Yeah, I mean it’s not easy. It’s a perpetual tension because once you get something working everyone wants to do it. Right? So it takes focus and discipline to really know: do this, do this, get to a milestone and make sure it works, don’t no-scope creep before you go onto whatever the next one is. And I think the way that I’ve found, the only way to approach that as good hiring of leadership. Leadership is the number one quality I look for in marketers today because they have so many cross-functional responsibilities, so much prioritization that they have to do and they really have to be able to handle an organizational dynamic to communicate priorities, communicate what they’re not doing and to do so in a positive, progressive sort of way.

Joe Hyland:

Yeah. I think the word no is important too, right? I think it’s equally as important to say what you’re not going to do as it is to say what you’re going to do. Focus is a beautiful thing in life. And um, I am. Marketers are central to so many parts of the organization now is a good thing. There’s a lotta, there’s a lot of inbound and you need to be careful that you’re not just trying to handle everything and, and execute on every tactic. Well you talked a lot about how marketers are changing the persona and the skill requirements are much more technical, but then you, you talked about leadership and being able to communicate and internally with many different stakeholders. The role of marketing has changed. Has the marketer itself changed in the last 10 years? Meaning, are you looking for a totally different set of skills now then perhaps you were a decade ago?

Rob Pinkerton:

I think it depends on the industry. You certainly can look across certain industries and see where marketers — I mean there are just more attractive industries for marketers. And certain industries have an adopted Martech and kind of new marketing skills, modern marketing skills more quickly. And I really think it depends on which industry you’re looking at because some don’t have — marketing is not as strong. And within those certain industries, every industry is required to make the change. So in certain parts of the investing industry marketing just hasn’t been a huge focus. And I see a lot of change in terms of skillsets. In fact, you look at the asset management industry right now and you’ll see new people and outside influences coming in. People from Pepsi or Buzzfeed or whatever are coming in to go run these big marketing operations, whereas before they just never were interested. So I think in certain industries there’s considerable change, but then in others, just more game on, right? They just more of the same and you have these sort of dynamic general manager type marketers playing multifunctional strategic roles.

Joe Hyland:

Yeah. Uh, and that goes back to your point on the BTC and B2B worlds kind of converging. I would say my comment would be five or 10 years ago, they were huge disparities in the quality of marketing from sector to sector and some are still ahead. Your example of asset management I think is a good one. Those laggards have caught up and you’re seeing a sophisticated marketing segment to segment. Which for me is really exciting.

Rob Pinkerton:

I think it’s good. Brings more customers in.

Joe Hyland:

Yeah, it does. And it’s also — I feel like it requires marketers to just up their game, vertical to vertical.

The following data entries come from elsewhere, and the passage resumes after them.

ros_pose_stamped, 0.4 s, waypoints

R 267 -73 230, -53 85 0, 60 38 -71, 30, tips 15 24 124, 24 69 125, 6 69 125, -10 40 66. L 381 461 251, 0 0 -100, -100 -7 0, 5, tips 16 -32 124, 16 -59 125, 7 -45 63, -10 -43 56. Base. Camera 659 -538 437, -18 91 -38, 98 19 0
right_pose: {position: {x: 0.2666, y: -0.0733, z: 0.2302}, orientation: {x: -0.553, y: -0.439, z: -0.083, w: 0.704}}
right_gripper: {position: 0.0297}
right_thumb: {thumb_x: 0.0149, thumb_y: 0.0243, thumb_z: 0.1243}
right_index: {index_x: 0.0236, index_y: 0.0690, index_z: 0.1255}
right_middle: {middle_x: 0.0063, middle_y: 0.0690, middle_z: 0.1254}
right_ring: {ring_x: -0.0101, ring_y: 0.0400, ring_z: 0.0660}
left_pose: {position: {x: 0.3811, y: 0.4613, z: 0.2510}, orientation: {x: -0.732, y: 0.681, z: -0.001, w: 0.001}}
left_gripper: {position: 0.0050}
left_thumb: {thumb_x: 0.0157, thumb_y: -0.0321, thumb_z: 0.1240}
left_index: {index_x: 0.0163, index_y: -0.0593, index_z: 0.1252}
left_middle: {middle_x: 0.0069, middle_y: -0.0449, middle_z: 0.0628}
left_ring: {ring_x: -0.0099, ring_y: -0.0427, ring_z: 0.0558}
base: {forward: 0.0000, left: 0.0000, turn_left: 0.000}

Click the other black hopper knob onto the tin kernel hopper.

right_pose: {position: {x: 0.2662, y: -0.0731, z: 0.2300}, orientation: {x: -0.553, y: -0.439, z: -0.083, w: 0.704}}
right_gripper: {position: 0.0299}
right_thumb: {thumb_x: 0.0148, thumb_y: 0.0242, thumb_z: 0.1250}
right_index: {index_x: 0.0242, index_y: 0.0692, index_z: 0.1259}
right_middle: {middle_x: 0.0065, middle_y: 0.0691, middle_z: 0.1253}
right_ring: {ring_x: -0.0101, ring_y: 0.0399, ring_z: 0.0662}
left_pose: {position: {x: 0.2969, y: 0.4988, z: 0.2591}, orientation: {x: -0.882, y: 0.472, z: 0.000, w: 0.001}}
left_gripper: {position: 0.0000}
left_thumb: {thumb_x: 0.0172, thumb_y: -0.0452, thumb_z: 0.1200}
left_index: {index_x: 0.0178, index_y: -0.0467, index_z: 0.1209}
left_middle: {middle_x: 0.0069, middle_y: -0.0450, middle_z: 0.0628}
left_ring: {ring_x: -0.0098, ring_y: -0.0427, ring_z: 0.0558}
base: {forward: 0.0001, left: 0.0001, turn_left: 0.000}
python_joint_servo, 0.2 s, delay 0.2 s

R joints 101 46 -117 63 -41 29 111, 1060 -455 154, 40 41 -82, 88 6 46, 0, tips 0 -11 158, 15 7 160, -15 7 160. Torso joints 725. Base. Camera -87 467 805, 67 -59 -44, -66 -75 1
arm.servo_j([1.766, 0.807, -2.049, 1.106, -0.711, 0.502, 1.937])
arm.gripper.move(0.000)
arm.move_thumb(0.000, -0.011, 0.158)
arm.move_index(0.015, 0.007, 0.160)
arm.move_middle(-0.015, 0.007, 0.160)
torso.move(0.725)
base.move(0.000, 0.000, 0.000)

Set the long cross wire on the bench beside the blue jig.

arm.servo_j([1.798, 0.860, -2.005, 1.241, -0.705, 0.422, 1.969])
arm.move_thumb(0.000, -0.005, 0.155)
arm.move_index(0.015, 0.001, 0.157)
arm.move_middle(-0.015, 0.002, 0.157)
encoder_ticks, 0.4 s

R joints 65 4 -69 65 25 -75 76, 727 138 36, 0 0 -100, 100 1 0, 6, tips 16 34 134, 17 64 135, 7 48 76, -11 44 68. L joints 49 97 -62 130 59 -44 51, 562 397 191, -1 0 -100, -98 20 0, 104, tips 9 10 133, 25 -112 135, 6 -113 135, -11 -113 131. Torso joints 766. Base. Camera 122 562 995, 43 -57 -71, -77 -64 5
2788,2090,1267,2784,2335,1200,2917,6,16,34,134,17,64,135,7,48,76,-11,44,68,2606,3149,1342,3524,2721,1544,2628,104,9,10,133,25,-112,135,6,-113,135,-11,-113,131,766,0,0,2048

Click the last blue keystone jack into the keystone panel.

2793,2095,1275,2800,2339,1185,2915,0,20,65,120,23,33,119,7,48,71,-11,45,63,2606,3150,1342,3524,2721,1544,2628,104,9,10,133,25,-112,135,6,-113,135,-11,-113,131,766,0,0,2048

Alright, Rob, well, listen, this was fantastic. We touched on a ton of really interesting points. I think the theme for me is really these converging worlds and think of how we act in the consumer space like ourselves and I feel like that’s changed our expectations of technology and just marketing in general. So net-net, it is an exciting time to be a marketer.

Rob Pinkerton:

Well, thanks for having me enjoyed it. Also enjoyed the product experience. It’s very user-friendly.

Joe Hyland:

Oh, cool. Thanks for saying that. This is fantastic, Rob. Thanks so much and thanks to everyone for tuning in.